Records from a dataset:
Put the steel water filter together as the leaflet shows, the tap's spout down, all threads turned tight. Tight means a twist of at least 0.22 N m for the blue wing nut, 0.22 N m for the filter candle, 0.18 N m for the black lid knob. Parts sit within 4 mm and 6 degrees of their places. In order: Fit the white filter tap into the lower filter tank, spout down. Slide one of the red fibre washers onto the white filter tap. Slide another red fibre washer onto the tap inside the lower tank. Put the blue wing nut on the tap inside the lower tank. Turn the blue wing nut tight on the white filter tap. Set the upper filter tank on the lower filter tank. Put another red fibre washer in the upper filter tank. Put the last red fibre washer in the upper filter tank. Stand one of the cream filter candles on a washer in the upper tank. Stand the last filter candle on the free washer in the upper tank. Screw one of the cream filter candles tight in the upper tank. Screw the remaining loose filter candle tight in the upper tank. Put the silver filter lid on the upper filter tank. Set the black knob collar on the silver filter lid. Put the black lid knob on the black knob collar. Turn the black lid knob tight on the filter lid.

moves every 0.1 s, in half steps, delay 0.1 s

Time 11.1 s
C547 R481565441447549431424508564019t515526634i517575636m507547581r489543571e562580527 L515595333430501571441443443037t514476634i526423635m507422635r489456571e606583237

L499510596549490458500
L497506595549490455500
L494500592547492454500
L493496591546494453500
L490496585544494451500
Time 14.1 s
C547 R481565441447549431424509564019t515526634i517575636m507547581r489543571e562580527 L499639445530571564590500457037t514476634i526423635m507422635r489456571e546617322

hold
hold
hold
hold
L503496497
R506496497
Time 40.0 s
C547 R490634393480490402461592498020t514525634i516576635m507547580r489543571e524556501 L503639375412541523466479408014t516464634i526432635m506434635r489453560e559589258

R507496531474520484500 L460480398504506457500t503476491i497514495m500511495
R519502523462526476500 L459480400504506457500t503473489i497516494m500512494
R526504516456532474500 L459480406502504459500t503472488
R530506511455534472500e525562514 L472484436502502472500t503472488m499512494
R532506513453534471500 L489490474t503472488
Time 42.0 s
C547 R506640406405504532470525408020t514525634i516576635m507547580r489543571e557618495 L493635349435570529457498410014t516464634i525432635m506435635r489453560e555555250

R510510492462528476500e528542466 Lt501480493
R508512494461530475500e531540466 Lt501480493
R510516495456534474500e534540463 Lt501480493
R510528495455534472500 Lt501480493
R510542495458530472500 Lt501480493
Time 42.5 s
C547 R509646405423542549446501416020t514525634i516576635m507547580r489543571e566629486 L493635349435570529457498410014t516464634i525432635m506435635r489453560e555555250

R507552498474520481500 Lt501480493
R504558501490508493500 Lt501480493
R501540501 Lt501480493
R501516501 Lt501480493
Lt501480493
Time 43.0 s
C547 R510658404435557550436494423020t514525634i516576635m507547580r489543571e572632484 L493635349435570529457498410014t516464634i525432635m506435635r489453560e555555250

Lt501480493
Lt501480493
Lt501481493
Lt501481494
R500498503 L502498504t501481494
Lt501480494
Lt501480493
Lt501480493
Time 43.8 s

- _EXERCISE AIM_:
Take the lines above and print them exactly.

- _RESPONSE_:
Put the steel water filter together as the leaflet shows, the tap's spout down, all threads turned tight. Tight means a twist of at least 0.22 N m for the blue wing nut, 0.22 N m for the filter candle, 0.18 N m for the black lid knob. Parts sit within 4 mm and 6 degrees of their places. In order: Fit the white filter tap into the lower filter tank, spout down. Slide one of the red fibre washers onto the white filter tap. Slide another red fibre washer onto the tap inside the lower tank. Put the blue wing nut on the tap inside the lower tank. Turn the blue wing nut tight on the white filter tap. Set the upper filter tank on the lower filter tank. Put another red fibre washer in the upper filter tank. Put the last red fibre washer in the upper filter tank. Stand one of the cream filter candles on a washer in the upper tank. Stand the last filter candle on the free washer in the upper tank. Screw one of the cream filter candles tight in the upper tank. Screw the remaining loose filter candle tight in the upper tank. Put the silver filter lid on the upper filter tank. Set the black knob collar on the silver filter lid. Put the black lid knob on the black knob collar. Turn the black lid knob tight on the filter lid.

moves every 0.1 s, in half steps, delay 0.1 s

Time 11.1 s
C547 R481565441447549431424508564019t515526634i517575636m507547581r489543571e562580527 L515595333430501571441443443037t514476634i526423635m507422635r489456571e606583237

L499510596549490458500
L497506595549490455500
L494500592547492454500
L493496591546494453500
L490496585544494451500
Time 14.1 s
C547 R481565441447549431424509564019t515526634i517575636m507547581r489543571e562580527 L499639445530571564590500457037t514476634i526423635m507422635r489456571e546617322

hold
hold
hold
hold
L503496497
R506496497
Time 40.0 s
C547 R490634393480490402461592498020t514525634i516576635m507547580r489543571e524556501 L503639375412541523466479408014t516464634i526432635m506434635r489453560e559589258

R507496531474520484500 L460480398504506457500t503476491i497514495m500511495
R519502523462526476500 L459480400504506457500t503473489i497516494m500512494
R526504516456532474500 L459480406502504459500t503472488
R530506511455534472500e525562514 L472484436502502472500t503472488m499512494
R532506513453534471500 L489490474t503472488
Time 42.0 s
C547 R506640406405504532470525408020t514525634i516576635m507547580r489543571e557618495 L493635349435570529457498410014t516464634i525432635m506435635r489453560e555555250

R510510492462528476500e528542466 Lt501480493
R508512494461530475500e531540466 Lt501480493
R510516495456534474500e534540463 Lt501480493
R510528495455534472500 Lt501480493
R510542495458530472500 Lt501480493
Time 42.5 s
C547 R509646405423542549446501416020t514525634i516576635m507547580r489543571e566629486 L493635349435570529457498410014t516464634i525432635m506435635r489453560e555555250

R507552498474520481500 Lt501480493
R504558501490508493500 Lt501480493
R501540501 Lt501480493
R501516501 Lt501480493
Lt501480493
Time 43.0 s
C547 R510658404435557550436494423020t514525634i516576635m507547580r489543571e572632484 L493635349435570529457498410014t516464634i525432635m506435635r489453560e555555250

Lt501480493
Lt501480493
Lt501481493
Lt501481494
R500498503 L502498504t501481494
Lt501480494
Lt501480493
Lt501480493
Time 43.8 s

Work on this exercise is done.